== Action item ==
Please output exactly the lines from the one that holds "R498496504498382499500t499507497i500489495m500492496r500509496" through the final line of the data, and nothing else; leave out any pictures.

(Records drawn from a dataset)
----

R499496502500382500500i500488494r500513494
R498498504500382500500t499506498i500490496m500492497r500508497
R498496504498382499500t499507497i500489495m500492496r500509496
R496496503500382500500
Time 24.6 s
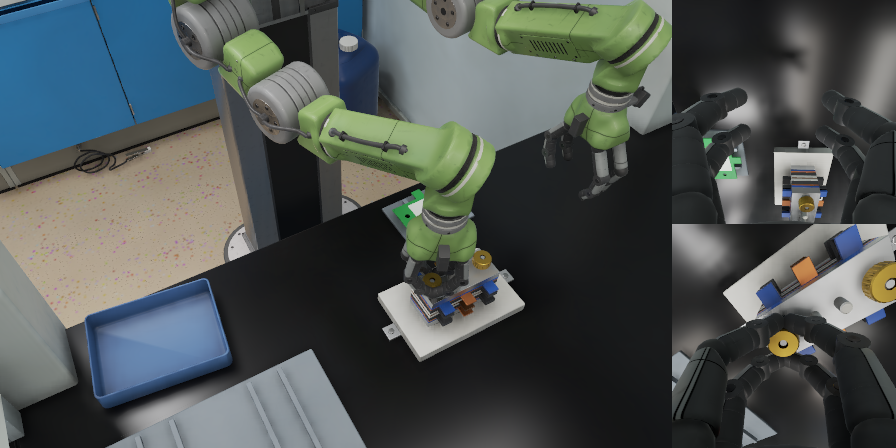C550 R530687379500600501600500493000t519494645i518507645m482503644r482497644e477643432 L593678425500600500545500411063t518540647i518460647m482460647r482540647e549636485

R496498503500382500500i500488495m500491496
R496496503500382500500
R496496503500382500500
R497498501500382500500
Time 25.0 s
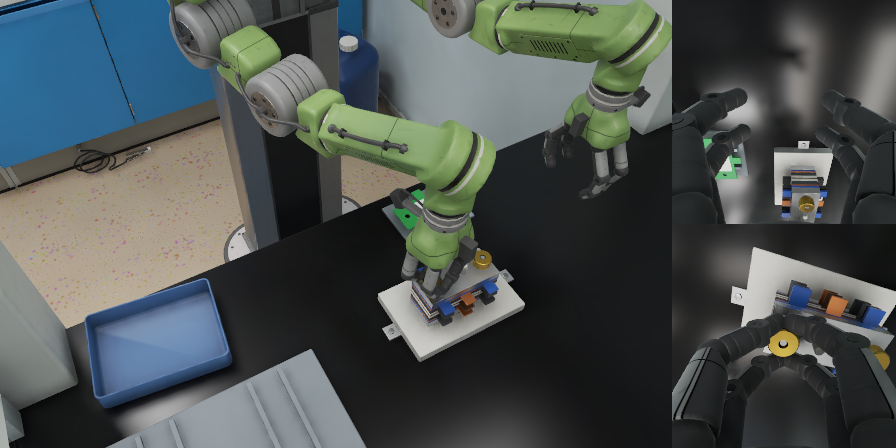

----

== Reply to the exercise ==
R498496504498382499500t499507497i500489495m500492496r500509496
R496496503500382500500
Time 24.6 s
C550 R530687379500600501600500493000t519494645i518507645m482503644r482497644e477643432 L593678425500600500545500411063t518540647i518460647m482460647r482540647e549636485

R496498503500382500500i500488495m500491496
R496496503500382500500
R496496503500382500500
R497498501500382500500
Time 25.0 s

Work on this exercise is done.